Sri Lanka’s economic and political crisis has reiterated what the island’s Tamils have been saying for decades. Only an independent Tamil state can bring stability to the island.

This weekend, enraged protestors ran through the Sri Lankan president’s official residence and burnt down the prime minister’s home, in scenes which reflected the anger and outrage over the island’s economic collapse. All across the Sinhala south there have been rallies and protests, decrying how the island has fallen into financial ruin.

In the Tamil homeland however, there are different sentiments to be found. Though the North-East has been hit just as hard by the financial crisis, if not harder given the decades of destruction it has faced, the protests of the south do not resonate the same way with Tamils. There is bemusement at how the same people who overwhelmingly elected a man who platformed on bringing a militaristic rule, have turned on him within a few short years. There is scepticism as to whether these demonstrations will ever lead to any deep-rooted change for an island that has been plagued by cycles of violence. And there is a sense of vindication over what Tamils have known and said for decades. Sri Lanka is not just in crisis - it is a failed state, that in its current form is not fit for purpose. It is time for the Tamil people to be free from it.

The current economic crisis is just the latest episode in a long history of government mismanagement, corruption and short-sightedness. It comes after 13 years of rule that has been unchallenged by any Tamil militancy, with all the goodwill of the international community and even after lessons learnt from the promise of reform from the failedYahapalana government. It is now internationally agreed that Sri Lanka left to its own devices will not be able to prosper in almost any sphere. It has led to its own demise, being incompetent and incapable of governance. Suffering is found across the island whereas before it remained solely for those the state deemed not “Sri Lankan” enough.

Though many may blame the Rajapaksas, they are just a symptom of a bigger broken system. Decades of unfiltered Sinhala Buddhist racist rhetoric brought the Rajapaksas to power – democratically every time. The Sinhala-Buddhist nature of the state is enshrined in its constitution, supporting a toxic discourse across all spectrums of the political South which has ultimately empowered a succession of populist chauvinists. It has produced a state that has been led by racists and war criminals to power. It has built an inflated military that swallows up massive government expenditure whilst millions are plunged into poverty. And it has embedded a culture of impunity that has allowed abuses from corruption to genocide to go entirely unpunished. 

Each time it is the Tamil people who have been forced to bear the brunt of this rule, despite vehemently opposing such chauvinism at each and every opportunity. Just look at the 2005, 2010, 2015 and 2019 presidential election results and mark the areas of those who voted against the Rajapaksas, what do you see?
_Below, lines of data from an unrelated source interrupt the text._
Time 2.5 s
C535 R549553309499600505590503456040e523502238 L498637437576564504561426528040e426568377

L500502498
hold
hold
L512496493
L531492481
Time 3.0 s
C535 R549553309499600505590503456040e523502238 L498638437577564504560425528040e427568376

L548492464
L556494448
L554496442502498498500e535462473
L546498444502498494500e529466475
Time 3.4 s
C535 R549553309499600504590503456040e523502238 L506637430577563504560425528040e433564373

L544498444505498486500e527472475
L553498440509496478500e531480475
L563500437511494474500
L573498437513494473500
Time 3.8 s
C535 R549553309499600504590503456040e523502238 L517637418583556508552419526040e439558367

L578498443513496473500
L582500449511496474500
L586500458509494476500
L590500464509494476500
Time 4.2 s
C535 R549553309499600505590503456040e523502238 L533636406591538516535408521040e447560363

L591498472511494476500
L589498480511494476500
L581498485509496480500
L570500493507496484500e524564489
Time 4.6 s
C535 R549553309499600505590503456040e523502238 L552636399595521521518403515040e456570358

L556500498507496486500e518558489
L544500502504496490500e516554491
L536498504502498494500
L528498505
Even before this current economic crisis, the case for Tamil Eelam was one that has been well made and popular amongst Tamils. Indeed, it was so popular, that the Sri Lankan state had to outlaw the demand through the 6th Amendment to the constitution, despite Tamils repeatedly and resoundingly backing it peacefully and through the ballot. This move, alongside decades of discrimination and violence deliberately closed any room for democratic discourse and sowed the seeds for conflict. 

In the 13 years since the armed struggle has ended, however, the case for an independent Tamil state has only grown stronger. It is not difficult to see why when examining the many ways in which Colombo’s rule is holding the North-East back. Under Sri Lanka, the Tamil homeland has been subjected to occupation, destroyed livelihoods, economic ruin, and relentless human rights abuses. How different would the whole island have looked if the Vaddukoddai Resolution of 1976, which Tamils resoundingly endorsed a year later, had seen fruition?
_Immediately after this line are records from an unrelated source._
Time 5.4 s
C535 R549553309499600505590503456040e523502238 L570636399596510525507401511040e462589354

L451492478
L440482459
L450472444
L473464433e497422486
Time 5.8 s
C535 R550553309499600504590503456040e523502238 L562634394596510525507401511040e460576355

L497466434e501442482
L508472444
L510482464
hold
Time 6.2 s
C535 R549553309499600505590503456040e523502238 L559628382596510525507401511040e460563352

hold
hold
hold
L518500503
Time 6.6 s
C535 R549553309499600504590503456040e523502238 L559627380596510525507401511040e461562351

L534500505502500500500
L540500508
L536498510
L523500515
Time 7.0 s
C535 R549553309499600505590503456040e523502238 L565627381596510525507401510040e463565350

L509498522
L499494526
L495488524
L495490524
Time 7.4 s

All of this is not by accident, but part of a deliberate strategy of genocide. The repeated mass killings alone have made clear the case as to why an independent Tamil state is needed to protect from further atrocities. But for Sri Lanka too, the continued occupation of the North-East is a drain on resources and a constant source of instability.

The international community is currently pondering over the next steps on how to fix the broken Sri Lankan state. The answer lies in respecting the will of the Tamil people and ensuring that the levers that determine their future lies in their hands. The tools to prosperity are there - the Tamil diaspora which even Rajapaksa appealed to is willing to invest and support the development of the nation if given assurances that the rights of the Tamil people will be respected.
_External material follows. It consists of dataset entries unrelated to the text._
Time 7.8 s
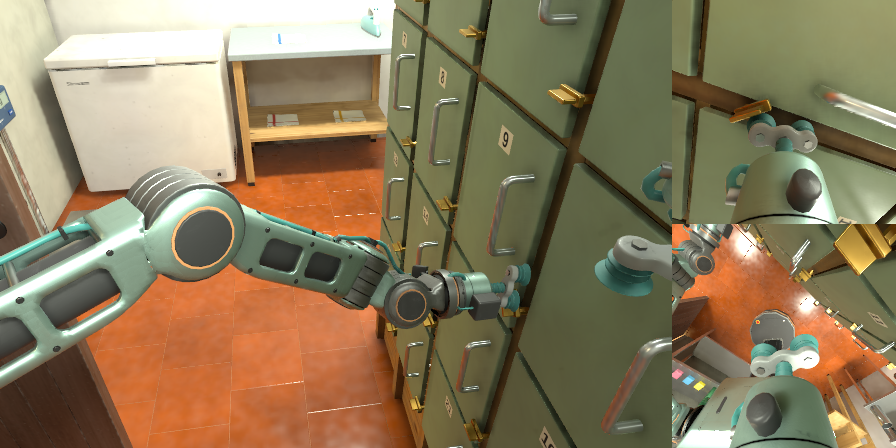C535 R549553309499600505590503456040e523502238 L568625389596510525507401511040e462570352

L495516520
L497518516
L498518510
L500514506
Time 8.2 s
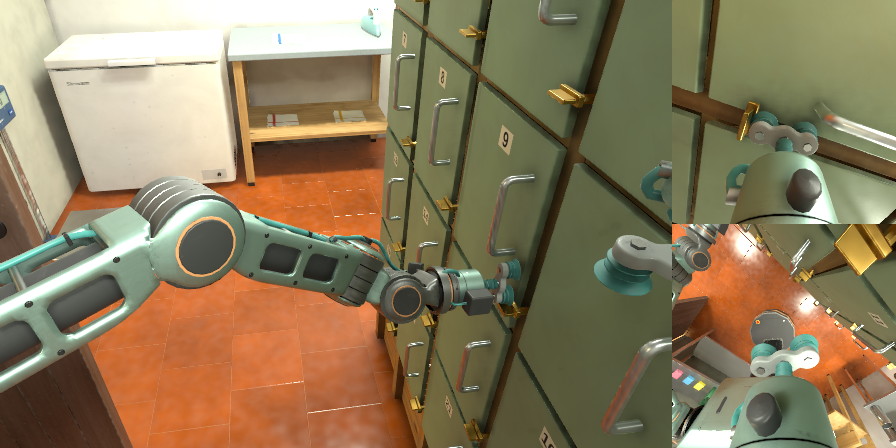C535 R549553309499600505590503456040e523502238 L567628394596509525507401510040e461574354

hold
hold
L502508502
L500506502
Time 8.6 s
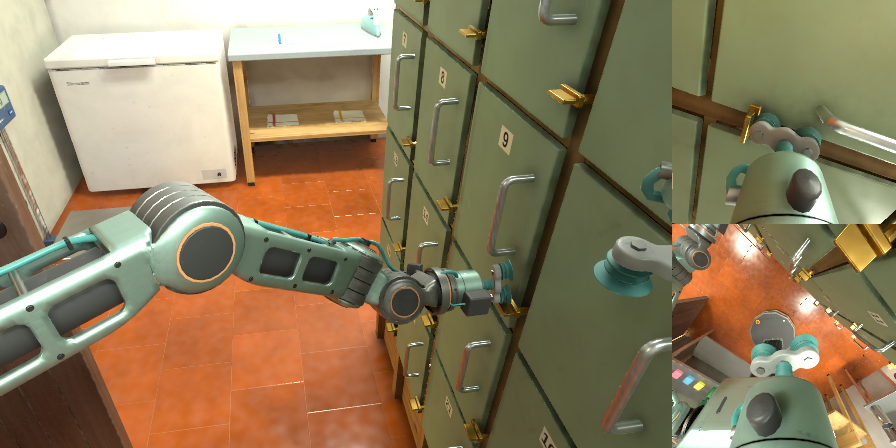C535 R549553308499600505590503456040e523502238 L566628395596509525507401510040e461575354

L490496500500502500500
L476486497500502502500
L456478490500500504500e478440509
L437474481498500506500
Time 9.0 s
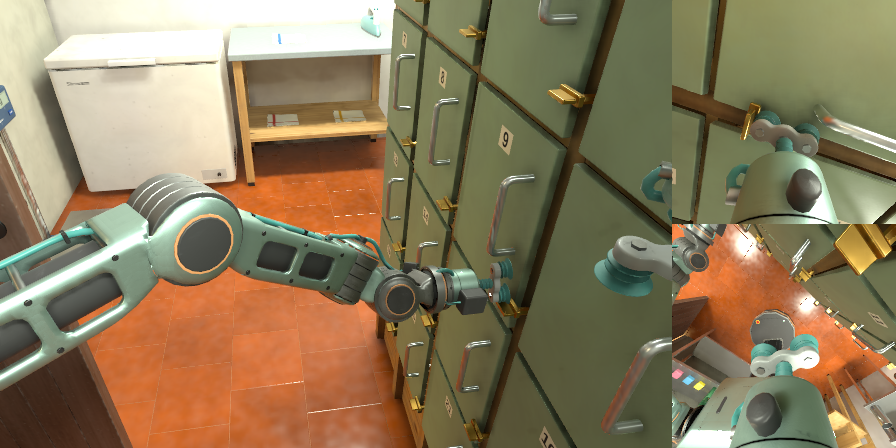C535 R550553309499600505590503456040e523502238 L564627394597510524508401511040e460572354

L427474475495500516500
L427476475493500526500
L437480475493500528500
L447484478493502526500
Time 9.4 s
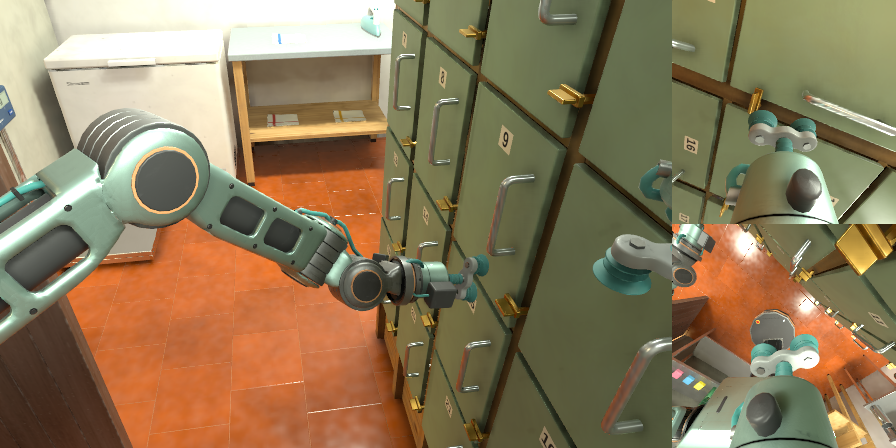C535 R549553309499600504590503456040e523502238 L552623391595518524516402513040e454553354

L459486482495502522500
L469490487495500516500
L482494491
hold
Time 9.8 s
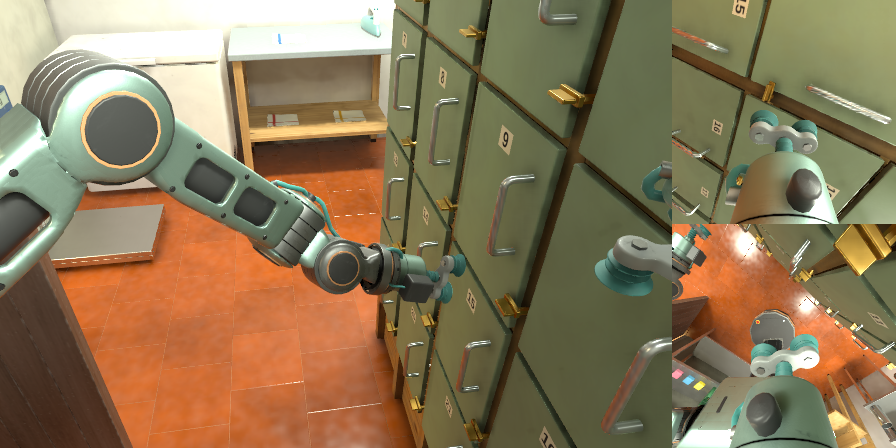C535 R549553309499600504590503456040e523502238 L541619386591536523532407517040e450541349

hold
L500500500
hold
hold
Independence is not a novel argument internationally either. Indeed, one need look no further than Scotland to see how compelling and common sensical the argument for independence is. And it is one that resonates across the North-East from Polikandy to Pottuvil, as tens of thousands showed last year.

The Eelam Tamil people, in the homeland and around the world, are resilient. Throughout decades of systemic oppression, military occupation, mass killings, widespread sexual violence, and displacement across the globe, they continue to stand in defiance and against all odds. They continue to rise generation after generation and hope for an opportunity to build a fairer country. As a new governance structure for the island is being formulated and decades of racist policy dissected, it is important that the 6th Amendment to Sri Lanka's Constitution is repealed and a referendum on the issue of an independent Tamil Eelam is held. That is the only way to bring stability and prosperity to the whole island.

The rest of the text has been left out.